A Universidade de São Paulo e os seus tribunais raciais

Suposta atitude não republicana ajudará instituição a desmantelar outros tribunais

Em março, a Universidade de São Paulo gerou controvérsia ao barrar um aluno por não considerá-lo pardo. Como de costume, logo apareceram os críticos às cotas raciais.

Aqui na Folha, por exemplo, a colunista  Lygia Maria comparou as bancas de avaliação fenotípica aos tribunais raciais de regimes eugenistas. Wilson Gomes seguiu caminho semelhante ao argumentar que tal política era uma esquisitice republicana.

Agora que a pauta parece ter esfriado, é possível discuti-la sem se deixar influenciar pela repercussão gerada pelas reações emocionais do calor do momento, quando muitos são seduzidos a criar argumentos para agradar a torcidas. No entanto, analisar política pública não se resume a inflamar torcidas para promover audiência.

Política pública é sobre a vida das pessoas. É sobre avaliar os custos e benefícios de cada intervenção. É buscar criar soluções mais eficazes para que cada membro da sociedade possa atingir seu potencial. Discutir política pública significa ir além de nossas crenças e examinar cuidadosamente a literatura sobre o assunto.

Em debates relacionados às minorias, isso é ainda mais emblemático. Muitos têm algum ressentimento derivado de atitudes, nem sempre republicanas, de militantes que estão na linha de frente lutando por mudanças. No entanto, apesar dos desconfortos gerados por tais atitudes, uma rápida olhada na literatura ajudaria muitos a entender a profundidade dessa agenda.

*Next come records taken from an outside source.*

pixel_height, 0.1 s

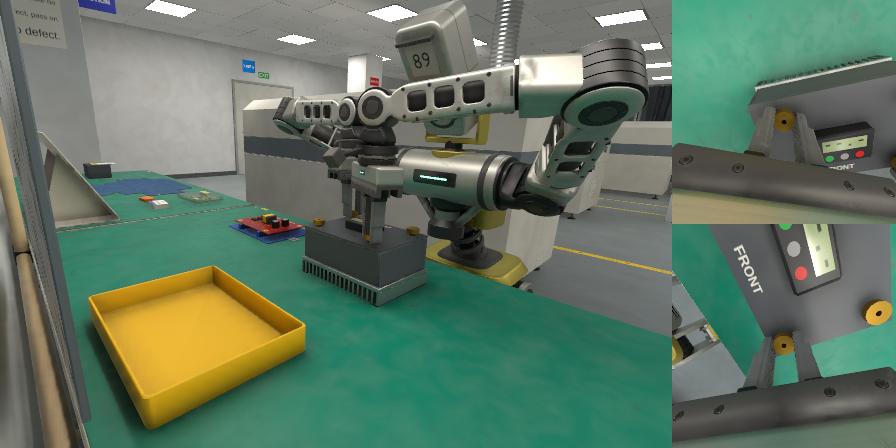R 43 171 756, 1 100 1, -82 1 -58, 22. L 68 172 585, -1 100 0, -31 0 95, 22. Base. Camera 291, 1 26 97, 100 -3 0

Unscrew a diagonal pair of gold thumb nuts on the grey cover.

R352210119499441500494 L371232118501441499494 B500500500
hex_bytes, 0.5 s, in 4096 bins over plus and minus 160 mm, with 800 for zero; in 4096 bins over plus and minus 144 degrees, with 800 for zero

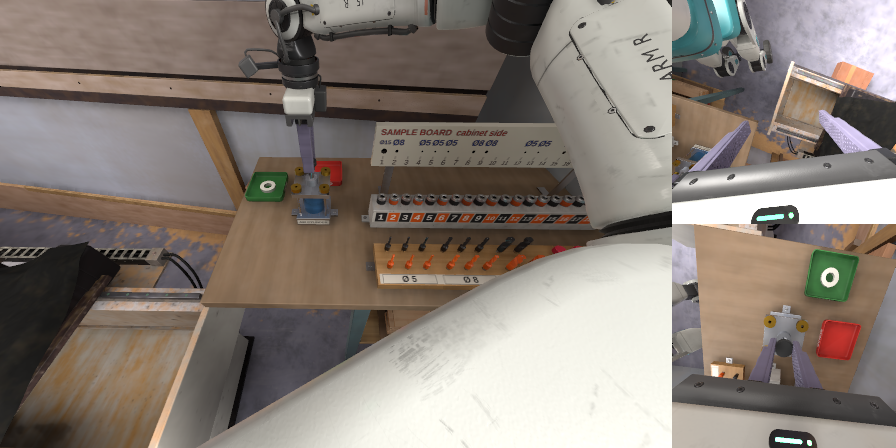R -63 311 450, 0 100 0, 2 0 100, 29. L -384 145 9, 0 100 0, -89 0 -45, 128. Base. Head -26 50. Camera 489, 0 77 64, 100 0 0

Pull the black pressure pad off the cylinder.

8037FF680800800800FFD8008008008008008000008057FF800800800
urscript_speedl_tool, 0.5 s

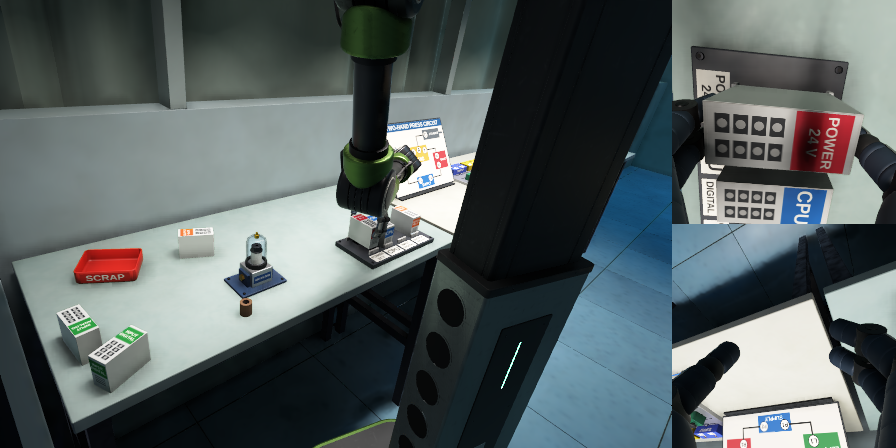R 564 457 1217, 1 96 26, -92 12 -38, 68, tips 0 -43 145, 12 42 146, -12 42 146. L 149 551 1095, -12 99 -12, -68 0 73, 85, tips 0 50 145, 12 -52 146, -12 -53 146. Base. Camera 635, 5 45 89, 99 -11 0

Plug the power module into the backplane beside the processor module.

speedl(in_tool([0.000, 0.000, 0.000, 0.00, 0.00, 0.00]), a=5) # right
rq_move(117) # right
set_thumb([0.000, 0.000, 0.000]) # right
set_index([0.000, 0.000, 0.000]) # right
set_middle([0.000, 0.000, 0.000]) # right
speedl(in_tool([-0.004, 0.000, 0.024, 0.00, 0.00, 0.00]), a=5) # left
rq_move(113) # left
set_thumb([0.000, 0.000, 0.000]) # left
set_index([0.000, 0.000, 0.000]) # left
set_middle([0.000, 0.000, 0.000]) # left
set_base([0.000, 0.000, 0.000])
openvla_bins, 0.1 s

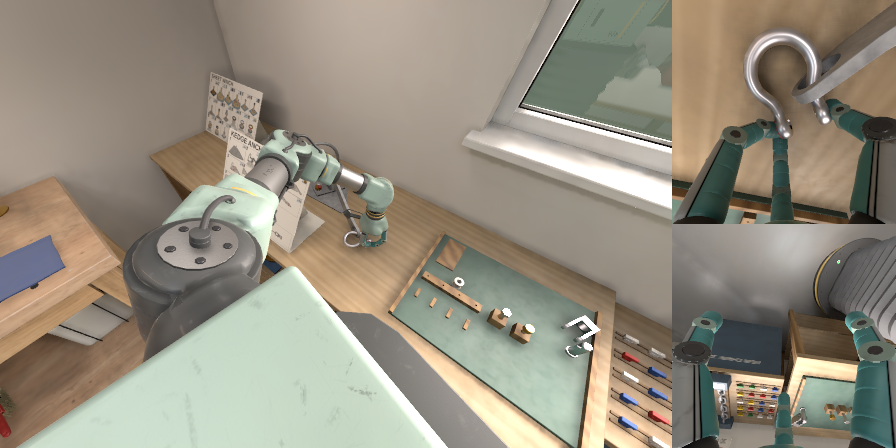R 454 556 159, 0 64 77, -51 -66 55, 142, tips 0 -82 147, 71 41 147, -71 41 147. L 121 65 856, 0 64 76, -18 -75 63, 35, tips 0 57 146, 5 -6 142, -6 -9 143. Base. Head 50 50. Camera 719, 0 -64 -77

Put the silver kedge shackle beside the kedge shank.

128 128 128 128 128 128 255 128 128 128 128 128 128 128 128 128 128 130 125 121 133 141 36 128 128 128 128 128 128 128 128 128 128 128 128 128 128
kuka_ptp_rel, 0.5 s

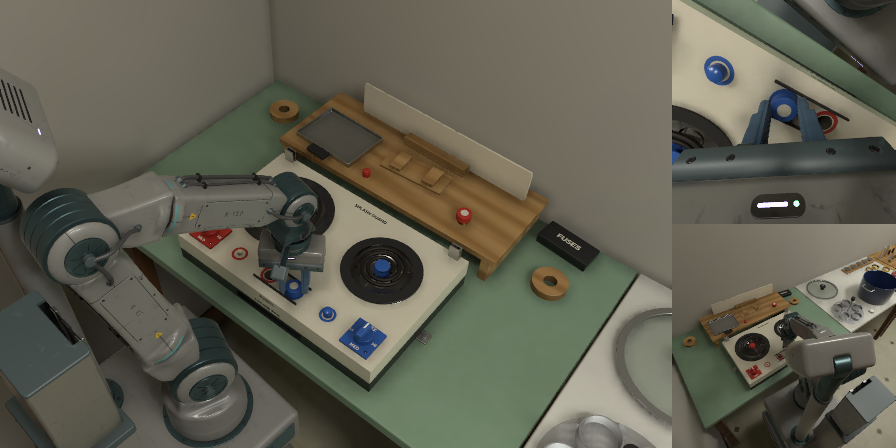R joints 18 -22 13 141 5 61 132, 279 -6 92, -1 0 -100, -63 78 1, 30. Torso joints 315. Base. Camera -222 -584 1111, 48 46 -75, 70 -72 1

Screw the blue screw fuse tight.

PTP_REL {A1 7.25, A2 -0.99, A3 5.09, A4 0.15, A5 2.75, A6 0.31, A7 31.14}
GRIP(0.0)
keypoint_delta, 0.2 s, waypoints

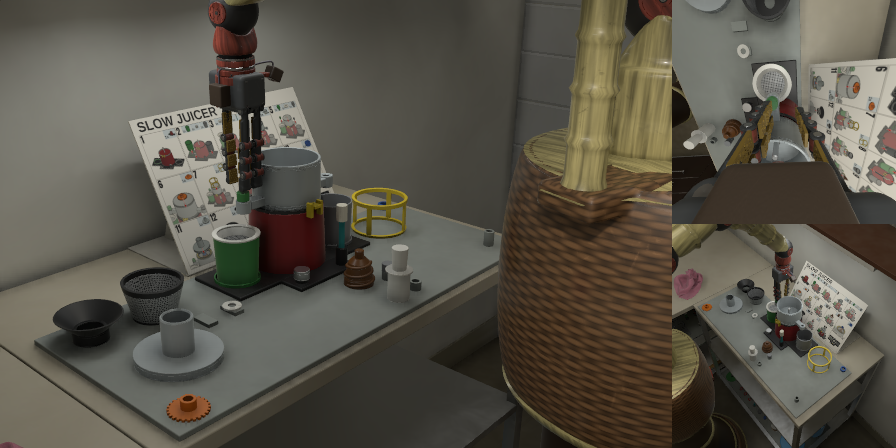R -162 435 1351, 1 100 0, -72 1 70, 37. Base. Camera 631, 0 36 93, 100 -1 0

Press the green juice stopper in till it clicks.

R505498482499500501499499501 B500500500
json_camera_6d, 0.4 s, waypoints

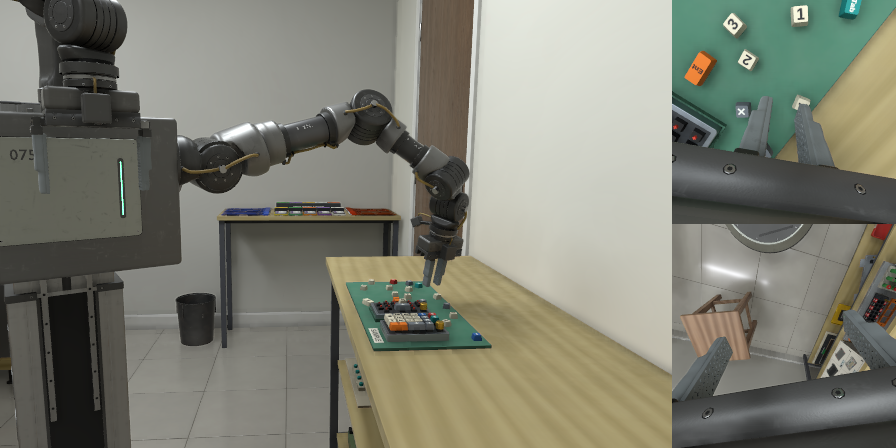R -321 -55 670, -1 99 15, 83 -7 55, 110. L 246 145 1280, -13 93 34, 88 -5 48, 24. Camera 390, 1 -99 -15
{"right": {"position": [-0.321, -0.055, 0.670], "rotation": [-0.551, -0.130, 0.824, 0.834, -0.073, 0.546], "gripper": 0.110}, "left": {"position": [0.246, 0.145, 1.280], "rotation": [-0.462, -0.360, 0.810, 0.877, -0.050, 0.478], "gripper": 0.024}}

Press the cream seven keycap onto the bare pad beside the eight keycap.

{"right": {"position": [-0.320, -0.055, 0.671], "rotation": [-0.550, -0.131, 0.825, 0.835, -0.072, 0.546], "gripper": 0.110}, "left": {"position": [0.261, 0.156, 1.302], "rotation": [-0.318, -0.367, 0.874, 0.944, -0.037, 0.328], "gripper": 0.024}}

As desvantagens enfrentadas pelos negros começam antes mesmo do nascimento. Estudos mostram a existência de disparidades no desenvolvimento das crianças negras resultantes das condições socioeconômicas e do viés racial durante o período de gestação (“Essays on Economics of Education: Racial Inequality, Social Norms, and Childcare Impact on Schooling“). Após o nascimento, as próprias famílias podem discriminar investindo mais na educação do filho de pele mais clara (“Is parental love colorblind? Human capital accumulation within mixed families“).

Na escola, também há evidências de que os professores discriminam as crianças negras (“Racial Discrimination in Grading: Evidence from Brazil“). Uma vez no mercado de trabalho, mesmo quando analisamos trabalhadores com características produtivas semelhantes, os negros recebem cerca de 14% a menos que os brancos, um padrão que tem se mantido constante ao longo dos últimos 40 anos (Números da Discriminação Racial).

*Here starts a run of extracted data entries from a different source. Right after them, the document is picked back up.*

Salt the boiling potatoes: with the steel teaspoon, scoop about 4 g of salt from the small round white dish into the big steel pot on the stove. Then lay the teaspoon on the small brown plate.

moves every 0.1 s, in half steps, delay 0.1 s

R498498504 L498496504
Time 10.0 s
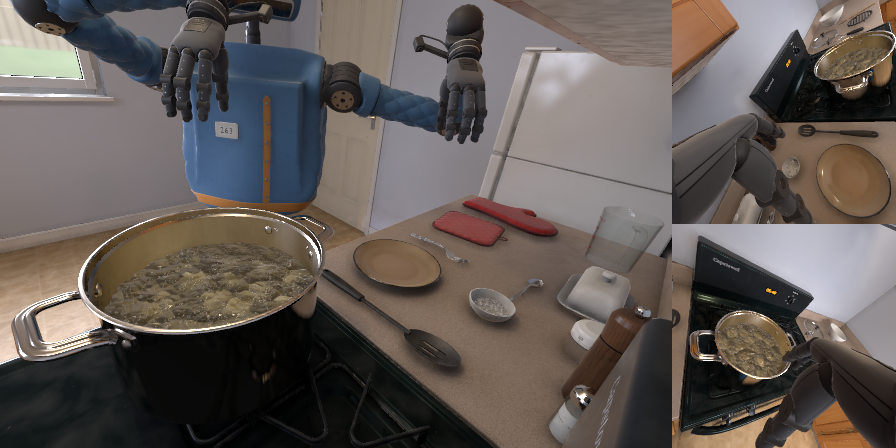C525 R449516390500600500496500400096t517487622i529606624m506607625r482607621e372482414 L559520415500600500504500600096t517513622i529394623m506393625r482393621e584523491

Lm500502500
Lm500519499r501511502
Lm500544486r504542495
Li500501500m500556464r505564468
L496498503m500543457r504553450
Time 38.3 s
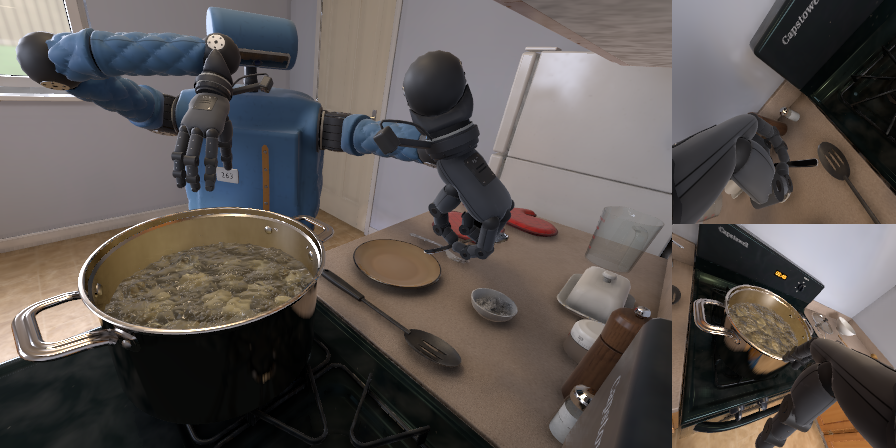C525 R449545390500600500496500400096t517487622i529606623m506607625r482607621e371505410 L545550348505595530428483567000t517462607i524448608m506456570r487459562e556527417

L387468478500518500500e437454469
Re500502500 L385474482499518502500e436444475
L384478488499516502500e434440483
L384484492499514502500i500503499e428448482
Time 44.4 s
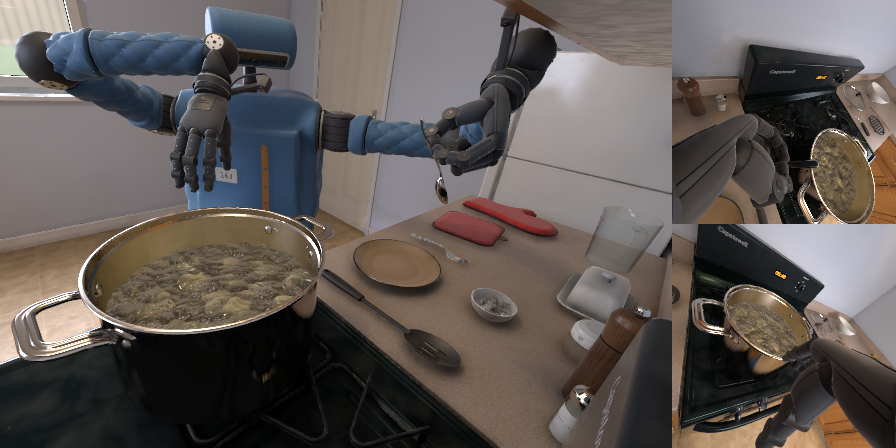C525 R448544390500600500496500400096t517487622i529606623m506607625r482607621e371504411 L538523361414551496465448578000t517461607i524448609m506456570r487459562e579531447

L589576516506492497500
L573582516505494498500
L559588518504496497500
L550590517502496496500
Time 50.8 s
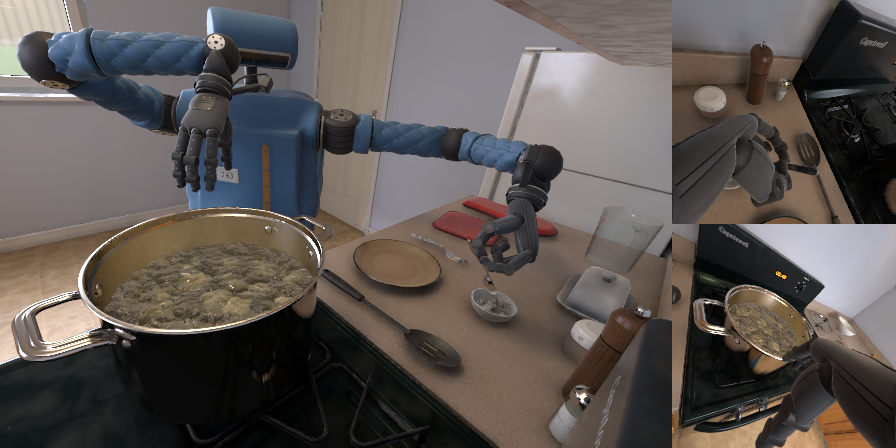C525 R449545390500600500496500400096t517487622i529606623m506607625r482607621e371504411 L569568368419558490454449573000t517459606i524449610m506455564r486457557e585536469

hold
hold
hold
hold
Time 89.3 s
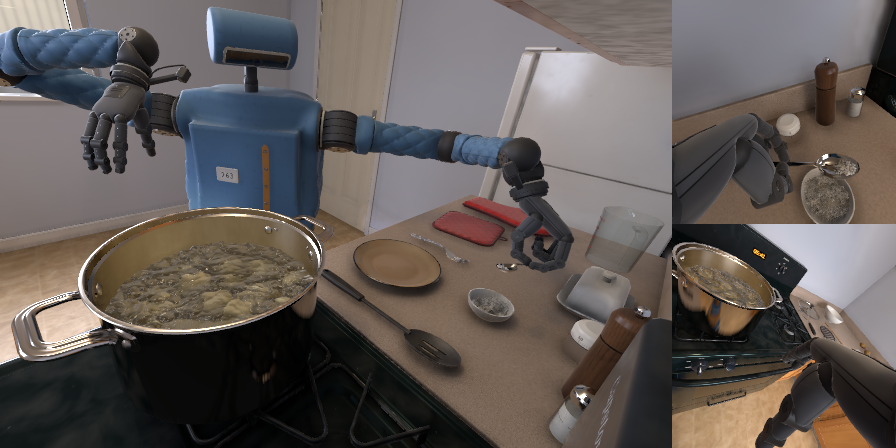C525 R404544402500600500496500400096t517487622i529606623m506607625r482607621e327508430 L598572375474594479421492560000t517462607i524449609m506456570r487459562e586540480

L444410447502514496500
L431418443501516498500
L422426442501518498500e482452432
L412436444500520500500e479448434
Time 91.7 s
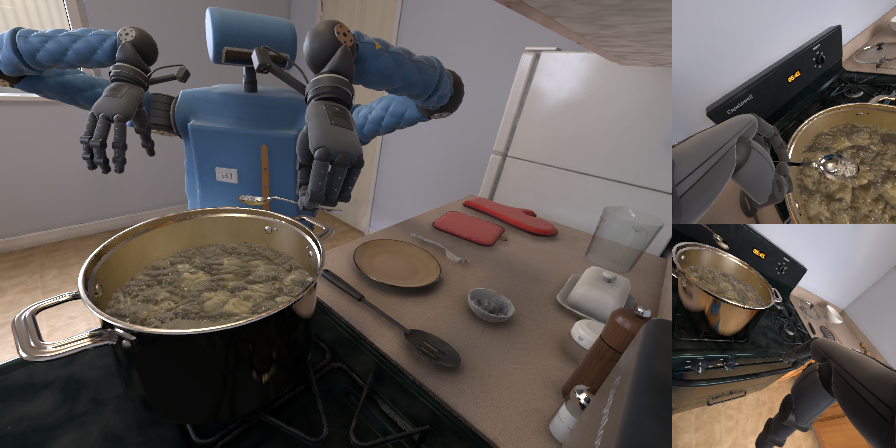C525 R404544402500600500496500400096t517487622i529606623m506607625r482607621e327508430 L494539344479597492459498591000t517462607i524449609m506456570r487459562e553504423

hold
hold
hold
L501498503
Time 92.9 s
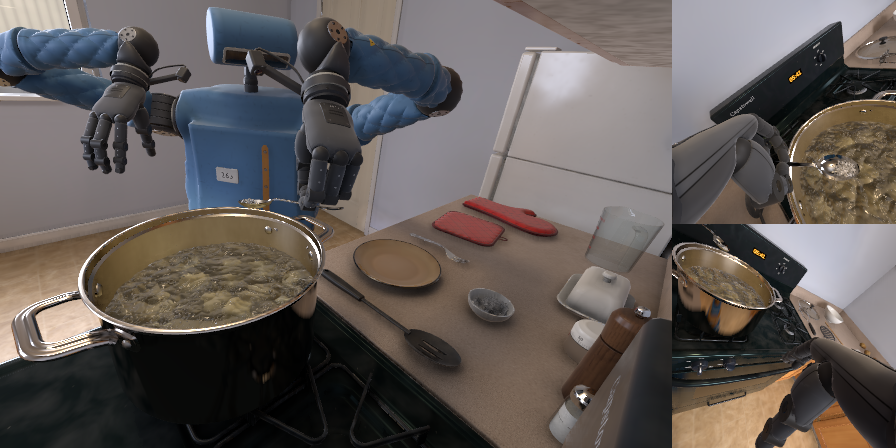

Desse modo, um pequeno esforço em procurar olhar para evidências ao emitir uma opinião leva à conclusão de que o Brasil, em si, é um grande tribunal racial que gera uma competição desleal para os negros. Confesso que demorei um tempo para compreender isso, pois não tinha o menor interesse pela agenda racial. No entanto, a própria USP ajudou nesse processo.

Não faz muito tempo que estudei lá. Quando entrei na instituição, ainda não havia cotas e não era incomum os professores mencionarem que eu lembrava um jogador de futebol. Embora, dentro das quatro linhas, minha habilidade com a bola nunca tenha me permitido ultrapassar duas ou três embaixadinhas.

Com o tempo, o dia a dia na universidade foi revelando que muitos ali não pareciam tão acostumados a ter a presença de um aluno de pele mais retinta, talvez tampouco de um que tinha um bom desempenho acadêmico. Minha presença e a de outros pouquíssimos pretos na instituição representavam a quebra de um imaginário da posição do negro na sociedade brasileira.

Certa vez, um colega da elite carioca comentou: “Não sei como uma pessoa como você tira notas altas”. Bem, dada a baixa expectativa que muitos têm em relação aos negros, é possível que até hoje eu continue surpreendendo não somente a ele como também parte dos professores que tive naquela instituição e fora dela.


O texto é uma homenagem à música “Umbabarauma”, composta por Jorge Ben Jor, interpretada por ele e Mano Brown.